The applicant, along with several students and over a period of many years, developed the widely used computer algebra system GRTensor, an essential tool in the area of applied differential geometry. My proposed research program makes use of this expertise in new ways. Here I will concentrate on just one aspect of this program, gradient fields of curvature. Our work involves the novel use of both computer algebra and numerical routines with the objective being the development of a fresh view of "curvature" - a view that reveals detailed structure and insights previously unavailable. Given any invariant, one can always construct the associated gradient field and study the resultant flow. Essentially, we have turned the abstract idea of curvature into a hypothetical fluid the properties of which can be easily visualized. Although this research is in its early stages, I can already cite the following: (i) The flow distinguishes different types of singularities. For example, whereas the flow seeks out the singular ring in the equatorial plane of the Kerr metric (the real singularity), the flow completely ignores "shell focusing singularities", substantiating my claim, made many years ago, that such singularities are not "gravitational". (ii) In the area of inhomogeneous cosmology, it has been incorrectly claimed that the divergence of the "d'Alembertian of the Ricci scalar" signifies a "weak singularity". Such a divergence is actually a caustic in the gradient flow - and artificial singularity of no consequence. We expect that this fresh approach to the visualization of curvature will evolve into a standard approach much to the benefit to all researchers in the field. Whereas much work remains to be done, one way to summarize this approach is to note that when Killing vectors (directions of symmetry) are available, it is wise to make use of them. Gradient flows are, by construction, orthogonal to Killing flows and are always available - algorithmically. It should be noted that the use of gradient flows is not restricted to Einstein's theory nor to four dimensions. This aspect of my overall research program offers exceptional opportunities for the training of HQP and involves two graduate students and a summer research assistant.
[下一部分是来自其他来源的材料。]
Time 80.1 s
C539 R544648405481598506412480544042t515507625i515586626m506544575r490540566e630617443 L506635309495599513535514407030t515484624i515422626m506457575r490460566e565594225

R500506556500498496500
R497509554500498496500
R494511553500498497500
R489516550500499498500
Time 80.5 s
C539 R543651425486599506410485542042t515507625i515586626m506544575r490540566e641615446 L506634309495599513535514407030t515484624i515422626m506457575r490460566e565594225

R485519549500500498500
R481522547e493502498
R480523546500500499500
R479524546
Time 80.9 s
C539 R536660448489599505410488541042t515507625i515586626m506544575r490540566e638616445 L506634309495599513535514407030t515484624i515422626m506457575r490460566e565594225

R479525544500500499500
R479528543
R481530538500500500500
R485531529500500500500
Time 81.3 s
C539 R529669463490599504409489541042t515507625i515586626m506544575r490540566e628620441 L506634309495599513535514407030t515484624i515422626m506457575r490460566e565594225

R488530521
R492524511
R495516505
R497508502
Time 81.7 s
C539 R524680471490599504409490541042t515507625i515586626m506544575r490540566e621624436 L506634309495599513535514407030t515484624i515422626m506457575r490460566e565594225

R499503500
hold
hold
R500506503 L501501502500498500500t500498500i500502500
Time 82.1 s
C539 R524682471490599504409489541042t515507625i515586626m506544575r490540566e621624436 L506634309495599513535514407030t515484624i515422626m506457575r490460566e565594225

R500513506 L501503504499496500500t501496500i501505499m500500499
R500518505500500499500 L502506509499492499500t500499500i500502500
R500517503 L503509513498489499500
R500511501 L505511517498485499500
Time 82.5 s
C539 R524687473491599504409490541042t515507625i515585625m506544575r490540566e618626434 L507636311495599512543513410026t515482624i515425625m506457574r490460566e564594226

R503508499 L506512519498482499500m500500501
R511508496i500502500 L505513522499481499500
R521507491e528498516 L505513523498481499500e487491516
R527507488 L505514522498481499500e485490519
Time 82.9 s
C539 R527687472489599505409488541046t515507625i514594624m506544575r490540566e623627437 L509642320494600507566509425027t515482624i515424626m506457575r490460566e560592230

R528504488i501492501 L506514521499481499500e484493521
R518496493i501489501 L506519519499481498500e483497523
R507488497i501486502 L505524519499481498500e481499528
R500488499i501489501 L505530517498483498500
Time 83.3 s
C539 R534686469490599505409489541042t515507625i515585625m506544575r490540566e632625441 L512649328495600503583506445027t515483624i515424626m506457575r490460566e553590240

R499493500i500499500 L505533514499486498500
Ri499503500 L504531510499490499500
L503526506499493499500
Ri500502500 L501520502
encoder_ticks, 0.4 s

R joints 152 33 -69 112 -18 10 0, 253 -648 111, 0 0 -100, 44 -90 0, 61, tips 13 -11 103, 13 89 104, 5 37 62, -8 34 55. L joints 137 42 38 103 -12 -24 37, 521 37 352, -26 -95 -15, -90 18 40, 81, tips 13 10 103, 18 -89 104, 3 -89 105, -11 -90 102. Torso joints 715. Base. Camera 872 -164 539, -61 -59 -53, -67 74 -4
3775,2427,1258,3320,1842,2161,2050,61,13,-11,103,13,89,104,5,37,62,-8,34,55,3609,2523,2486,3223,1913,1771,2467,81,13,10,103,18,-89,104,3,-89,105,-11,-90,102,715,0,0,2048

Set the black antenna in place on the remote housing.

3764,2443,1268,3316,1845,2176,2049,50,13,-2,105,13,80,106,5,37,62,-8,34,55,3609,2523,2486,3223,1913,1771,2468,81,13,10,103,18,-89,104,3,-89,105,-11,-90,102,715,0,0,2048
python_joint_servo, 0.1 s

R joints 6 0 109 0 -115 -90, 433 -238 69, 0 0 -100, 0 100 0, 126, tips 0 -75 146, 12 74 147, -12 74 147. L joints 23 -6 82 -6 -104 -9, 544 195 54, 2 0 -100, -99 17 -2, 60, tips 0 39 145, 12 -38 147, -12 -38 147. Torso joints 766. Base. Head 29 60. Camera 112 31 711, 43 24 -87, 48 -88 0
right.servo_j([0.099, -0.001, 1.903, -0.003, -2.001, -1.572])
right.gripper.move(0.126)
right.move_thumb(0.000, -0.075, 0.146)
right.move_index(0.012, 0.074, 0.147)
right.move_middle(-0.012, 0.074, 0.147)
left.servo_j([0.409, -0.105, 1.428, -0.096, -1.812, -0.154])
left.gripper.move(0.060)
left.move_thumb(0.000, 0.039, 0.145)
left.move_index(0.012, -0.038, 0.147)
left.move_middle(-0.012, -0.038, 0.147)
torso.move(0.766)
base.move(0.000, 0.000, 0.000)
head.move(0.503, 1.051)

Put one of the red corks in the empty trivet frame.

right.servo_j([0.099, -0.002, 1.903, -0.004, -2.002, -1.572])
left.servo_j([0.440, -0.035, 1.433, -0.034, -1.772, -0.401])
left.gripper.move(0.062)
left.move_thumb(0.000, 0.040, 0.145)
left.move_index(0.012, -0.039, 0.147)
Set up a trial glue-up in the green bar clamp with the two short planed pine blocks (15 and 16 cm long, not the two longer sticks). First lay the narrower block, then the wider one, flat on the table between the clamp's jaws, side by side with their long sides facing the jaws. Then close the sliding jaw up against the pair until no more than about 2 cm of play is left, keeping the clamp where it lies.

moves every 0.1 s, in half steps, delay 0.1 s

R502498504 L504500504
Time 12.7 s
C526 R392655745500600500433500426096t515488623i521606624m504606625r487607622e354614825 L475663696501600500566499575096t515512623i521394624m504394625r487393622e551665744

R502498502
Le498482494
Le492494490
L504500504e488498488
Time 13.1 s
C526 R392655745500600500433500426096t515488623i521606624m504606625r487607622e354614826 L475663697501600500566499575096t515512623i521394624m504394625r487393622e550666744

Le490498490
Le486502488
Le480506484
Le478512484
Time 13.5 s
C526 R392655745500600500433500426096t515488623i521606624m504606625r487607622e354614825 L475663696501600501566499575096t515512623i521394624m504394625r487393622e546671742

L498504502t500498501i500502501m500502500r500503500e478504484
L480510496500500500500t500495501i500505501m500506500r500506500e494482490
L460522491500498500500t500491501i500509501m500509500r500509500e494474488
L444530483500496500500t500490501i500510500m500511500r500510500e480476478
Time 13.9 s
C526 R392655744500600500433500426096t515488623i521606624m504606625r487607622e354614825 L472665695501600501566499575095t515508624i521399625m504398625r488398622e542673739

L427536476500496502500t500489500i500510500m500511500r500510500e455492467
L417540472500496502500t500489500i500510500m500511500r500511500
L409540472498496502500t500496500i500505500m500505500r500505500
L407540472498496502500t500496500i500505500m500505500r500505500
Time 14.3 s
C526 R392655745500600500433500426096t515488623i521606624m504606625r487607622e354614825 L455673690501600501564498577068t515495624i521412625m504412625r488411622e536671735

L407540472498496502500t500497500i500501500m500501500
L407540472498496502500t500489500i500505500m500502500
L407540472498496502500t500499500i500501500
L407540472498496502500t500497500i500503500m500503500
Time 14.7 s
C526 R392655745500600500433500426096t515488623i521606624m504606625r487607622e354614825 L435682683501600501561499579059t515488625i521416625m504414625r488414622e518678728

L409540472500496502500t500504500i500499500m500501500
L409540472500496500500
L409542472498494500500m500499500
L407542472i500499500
申请人与几名学生一起，在多年的时间里，开发了广泛使用的计算机代数系统GRTensor，这是应用微分几何领域的重要工具。我提出的研究计划以新的方式利用了这些专业知识。在这里，我将集中在这个程序的一个方面，曲率的梯度场。我们的工作涉及计算机代数和数值例程的新应用，目标是发展一种新的“曲率”观点——一种揭示以前无法获得的详细结构和见解的观点。给定任意不变量，总能构造相应的梯度场并研究其结果流。从本质上讲，我们已经把曲率的抽象概念变成了一种假设的流体，它的性质可以很容易地可视化。虽然这项研究还处于早期阶段，但我已经可以引用以下内容：(I)流区分不同类型的奇点。例如，当气流在克尔度规的赤道平面上寻找奇异环（真正的奇点）时，气流完全忽略了“壳聚焦奇点”，这证实了我多年前提出的观点，即这种奇点不是“引力”。（二）在非齐次宇宙学领域，人们错误地认为“里奇标量的达朗伯量”的散度表示“弱奇点”。这样的散度实际上是梯度流中的苛性，是没有后果的人工奇点。我们期望这种曲率可视化的新方法将演变成一种标准方法，对该领域的所有研究人员都有很大的好处。尽管还有很多工作要做，但总结这种方法的一种方法是注意到，当杀伤向量（对称方向）可用时，使用它们是明智的。从构造上讲，梯度流与杀戮流是正交的，并且在算法上总是可用的。应该指出的是，梯度流的使用并不局限于爱因斯坦的理论或四维空间。我的整体研究计划的这一方面为HQP的培训提供了特殊的机会，涉及两名研究生和一名暑期研究助理。